The representative of Syria said the representative of the United Kingdom should allow States to exercise their right to self‑determination instead of “poking their noses” in other people’s affairs. The United Kingdom is in violation of article 9 of the Chemical Weapons Convention, which calls on States to engage in dialogue and cooperation, yet it refuses to cooperate with the Russian Federation. What happened in Salisbury confirms that the United Kingdom and the United States have the intention of developing chemical weapons. Otherwise, it is difficult to justify their non‑response to OPCW requests. The United Kingdom, which has staged a series of events in Syria, is hiding its own non‑compliance with the Chemical Weapons Convention. Meanwhile, the United States has furnished terrorist groups with chemical weapons, including those wearing white helmets. He then asked France’s delegate to examine the Convention’s provisions. Any attempts by the French delegation to convince others of the innocence of France in the financing of terrorists will be in vain. Indeed, France has deployed its intelligence and expertise to terrorist groups and supplied them with chemical weapons. At the same time, the Turkish regime is facilitating the transfer of chemical weapons to Syrian territory and helping to train terrorists on its soil. With the cooperation of the United States, France and the United Kingdom, it supports Nusrah Front, which has cooperated with the white helmets to transfer substances to other regions.
The representative of the United States said the Chinese‑Russian draft is fundamentally flawed, inequitable, inadequately verifiable and not in the interest of his country. The Russian Federation has been aggressive in space initiatives and countries have become wise to its intent.

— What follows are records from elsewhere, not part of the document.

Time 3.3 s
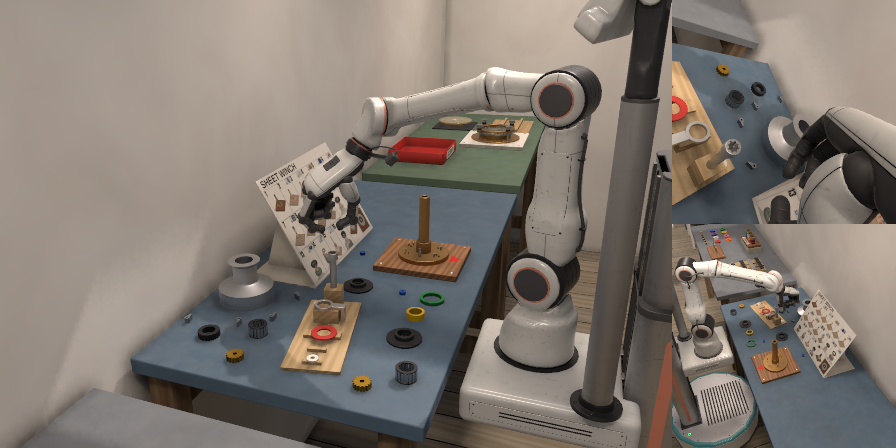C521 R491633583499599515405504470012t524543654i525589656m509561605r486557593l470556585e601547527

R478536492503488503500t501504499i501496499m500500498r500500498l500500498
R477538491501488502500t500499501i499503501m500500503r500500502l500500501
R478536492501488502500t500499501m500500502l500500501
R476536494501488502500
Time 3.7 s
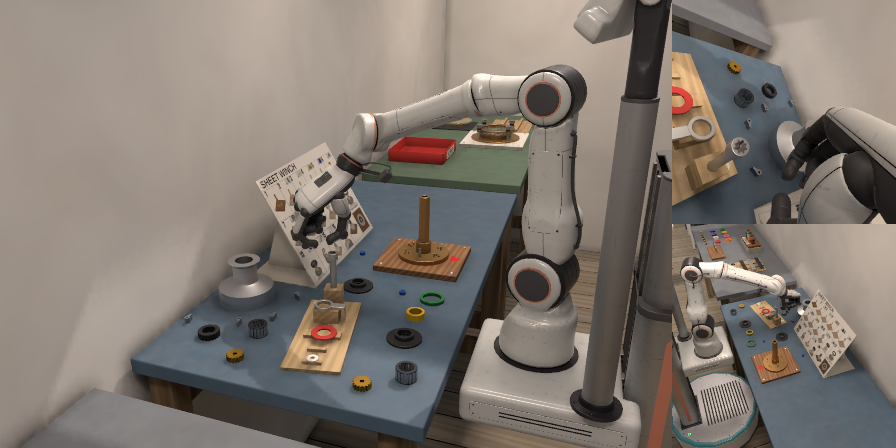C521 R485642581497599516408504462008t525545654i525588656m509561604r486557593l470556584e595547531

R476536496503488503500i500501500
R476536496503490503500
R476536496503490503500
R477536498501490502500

The Russian Federation’s pronouncements run counter to the goals of the prevention of the placement of weapons in outer space, he said, adding that the country is preparing to fight a war in outer space, while promoting a flawed treaty that runs counter to Russian policies. It is suspicious that the draft treaty does not include anti‑satellite technology. The United States will be prepared to confront any challenges in outer space that arise. The draft treaty is losing steam and the drafters need to “go back to the drawing board”. Meanwhile, he said his Syrian counterpart continues to fabricate charges against the United States and others, but will never be able to convince the international community of its innocence of crimes, including using chemical weapons against its own people. The Syrian regime and its collaborators will be held accountable for those crimes.
The representative of the United Kingdom said his counterpart from Syria was throwing around random accusations unrelated to the matter at hand and that Syria has used chemical weapons against its own people and is in breach of the Chemical Weapons Convention.
The representative of France said remarks by Syria’s delegate are grotesque and distorted and fool no one.
The representative of Syria responded by asking States attached to the United Nations Charter why his country would use a prohibited weapon it does not possess. Asking why these States cooperate with terrorist groups and the white helmets, he said “British intelligence” set up the white helmets terrorist organization and is using them to stage events. The Government of Syria has recordings proving the United Kingdom’s role in staging events involving chemical weapons. The United States Administration is responsible for financing and sponsoring groups including Al-Qaida in the 1980s and Nusrah Front, he said, adding that former Secretary of State Hillary Clinton has said that Washington, D.C., used these terrorist organizations as part of its foreign policy. Telling the French representative that his country was involved in chemical attacks in Syria, he added that the “illegitimate international coalition” has used white phosphorus against Syrian civilians.